I hedge on malware because: (1) Domain filtering relies on programs respecting HTTP_PROXY, and malware could ignore it (though direct connections are blocked at the OS level, so they'd fail rather than succeed), (2) OS sandboxes (sandbox-exec, bubblewrap) aren't VM-level isolation and I believe determined attackers could exploit kernel bugs, (3) there are no resource limits or content inspection.

The threat model is really "reduce blast radius from code you're running anyway". For a stronger containment boundary you'd want a proper VM.

More thoughts in the security model doc (https://github.com/Use-Tusk/fence/blob/main/docs/security-mo...) if you're curious!

Marceltan|1 month ago

Nice, this was helpful for us internally. Good call on allowing importing of existing .claude/settings.json, makes my life easier on personal projects.

vivzkestrel|1 month ago

- can i run user submitted untrusted code in this? and can it do a pip install if user wants or an npm install?

jy-tan|1 month ago

Yes, Fence is designed for exactly this, the built-in `code` template already allowlists npm and PyPI registries:

``` fence -t code pip install requests fence -t code npm install express ```

This restricts writes to workspace + cache dirs, blocks reading credentials, limits network to allowlisted domains, and blocks dangerous commands (`rm -rf`, `npm publish`, etc).

luckman212|1 month ago

Is there anything like this for macOS?

jy-tan|1 month ago

Fence works on macOS and Linux (the install script works for both platforms).
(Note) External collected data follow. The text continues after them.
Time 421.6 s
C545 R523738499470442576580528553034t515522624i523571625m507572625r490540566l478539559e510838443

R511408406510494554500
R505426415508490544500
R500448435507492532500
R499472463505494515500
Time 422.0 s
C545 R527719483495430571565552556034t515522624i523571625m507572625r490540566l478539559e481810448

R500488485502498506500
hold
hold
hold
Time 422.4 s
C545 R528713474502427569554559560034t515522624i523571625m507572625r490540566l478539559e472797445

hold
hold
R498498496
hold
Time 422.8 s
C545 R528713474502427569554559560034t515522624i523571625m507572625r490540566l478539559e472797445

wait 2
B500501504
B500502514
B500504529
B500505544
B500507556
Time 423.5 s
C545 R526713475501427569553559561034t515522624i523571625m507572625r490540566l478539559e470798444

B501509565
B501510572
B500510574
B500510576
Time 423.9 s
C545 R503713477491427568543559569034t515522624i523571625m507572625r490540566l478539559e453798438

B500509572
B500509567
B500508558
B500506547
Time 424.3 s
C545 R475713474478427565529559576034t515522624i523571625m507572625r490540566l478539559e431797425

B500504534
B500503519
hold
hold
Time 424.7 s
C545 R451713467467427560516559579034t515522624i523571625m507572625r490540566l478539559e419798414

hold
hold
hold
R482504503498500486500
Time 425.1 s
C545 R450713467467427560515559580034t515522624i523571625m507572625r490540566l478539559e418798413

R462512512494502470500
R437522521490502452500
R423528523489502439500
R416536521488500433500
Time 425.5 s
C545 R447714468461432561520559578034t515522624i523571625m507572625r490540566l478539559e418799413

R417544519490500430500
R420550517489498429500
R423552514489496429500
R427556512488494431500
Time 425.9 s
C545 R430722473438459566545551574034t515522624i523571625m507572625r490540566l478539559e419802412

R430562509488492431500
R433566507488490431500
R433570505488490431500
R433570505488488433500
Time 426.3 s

I'll make that clearer in the README.

gregpr07|1 month ago

Wow this is really cool

kxbnb|1 month ago

Nice work on Fence! The network/filesystem restriction approach is exactly what's needed for running untrusted commands safely.

We're working on similar containment problems but at the API/MCP layer at keypost.ai - enforcing what outbound calls an agent can make rather than what local filesystem/network it can access. The two layers complement each other well.

The "restrictions as code" pattern is powerful. Are you thinking about extending to other resource types (API calls, token budgets, etc.)?

jy-tan|1 month ago

Thanks! And yeah, these are complementary layers. Fence is at the OS/network boundary, while API-level policies (endpoints, parameters, token budgets) need something that actually understands the protocols.

I think Fence should stay a thin wrapper around OS primitives (sandbox-exec, bubblewrap, Landlock), so not much beyond what it does today. The one extension that probably makes sense is basic resource limits (CPU, memory, fork bombs, etc). But API semantics and MCP tool restrictions belong in a different layer.